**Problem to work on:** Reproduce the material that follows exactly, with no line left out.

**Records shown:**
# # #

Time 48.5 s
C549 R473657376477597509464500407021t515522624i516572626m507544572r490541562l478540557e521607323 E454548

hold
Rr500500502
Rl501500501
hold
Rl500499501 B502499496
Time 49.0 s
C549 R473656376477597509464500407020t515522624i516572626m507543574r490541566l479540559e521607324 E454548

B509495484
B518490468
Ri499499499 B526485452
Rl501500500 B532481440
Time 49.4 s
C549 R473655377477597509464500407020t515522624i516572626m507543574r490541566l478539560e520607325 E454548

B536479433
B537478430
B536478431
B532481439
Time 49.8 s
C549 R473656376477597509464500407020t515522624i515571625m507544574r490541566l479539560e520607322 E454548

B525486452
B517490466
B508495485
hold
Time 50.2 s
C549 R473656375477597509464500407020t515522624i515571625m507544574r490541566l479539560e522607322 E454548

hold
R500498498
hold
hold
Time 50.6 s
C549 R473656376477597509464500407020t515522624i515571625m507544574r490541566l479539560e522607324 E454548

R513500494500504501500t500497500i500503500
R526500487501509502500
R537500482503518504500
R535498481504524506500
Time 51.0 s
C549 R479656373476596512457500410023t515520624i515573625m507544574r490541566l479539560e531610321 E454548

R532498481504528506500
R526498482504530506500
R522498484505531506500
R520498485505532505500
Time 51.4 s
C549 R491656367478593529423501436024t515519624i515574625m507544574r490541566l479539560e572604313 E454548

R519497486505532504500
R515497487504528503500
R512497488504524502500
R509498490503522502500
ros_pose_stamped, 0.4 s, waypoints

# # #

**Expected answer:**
Time 48.5 s
C549 R473657376477597509464500407021t515522624i516572626m507544572r490541562l478540557e521607323 E454548

hold
Rr500500502
Rl501500501
hold
Rl500499501 B502499496
Time 49.0 s
C549 R473656376477597509464500407020t515522624i516572626m507543574r490541566l479540559e521607324 E454548

B509495484
B518490468
Ri499499499 B526485452
Rl501500500 B532481440
Time 49.4 s
C549 R473655377477597509464500407020t515522624i516572626m507543574r490541566l478539560e520607325 E454548

B536479433
B537478430
B536478431
B532481439
Time 49.8 s
C549 R473656376477597509464500407020t515522624i515571625m507544574r490541566l479539560e520607322 E454548

B525486452
B517490466
B508495485
hold
Time 50.2 s
C549 R473656375477597509464500407020t515522624i515571625m507544574r490541566l479539560e522607322 E454548

hold
R500498498
hold
hold
Time 50.6 s
C549 R473656376477597509464500407020t515522624i515571625m507544574r490541566l479539560e522607324 E454548

R513500494500504501500t500497500i500503500
R526500487501509502500
R537500482503518504500
R535498481504524506500
Time 51.0 s
C549 R479656373476596512457500410023t515520624i515573625m507544574r490541566l479539560e531610321 E454548

R532498481504528506500
R526498482504530506500
R522498484505531506500
R520498485505532505500
Time 51.4 s
C549 R491656367478593529423501436024t515519624i515574625m507544574r490541566l479539560e572604313 E454548

R519497486505532504500
R515497487504528503500
R512497488504524502500
R509498490503522502500
ros_pose_stamped, 0.4 s, waypoints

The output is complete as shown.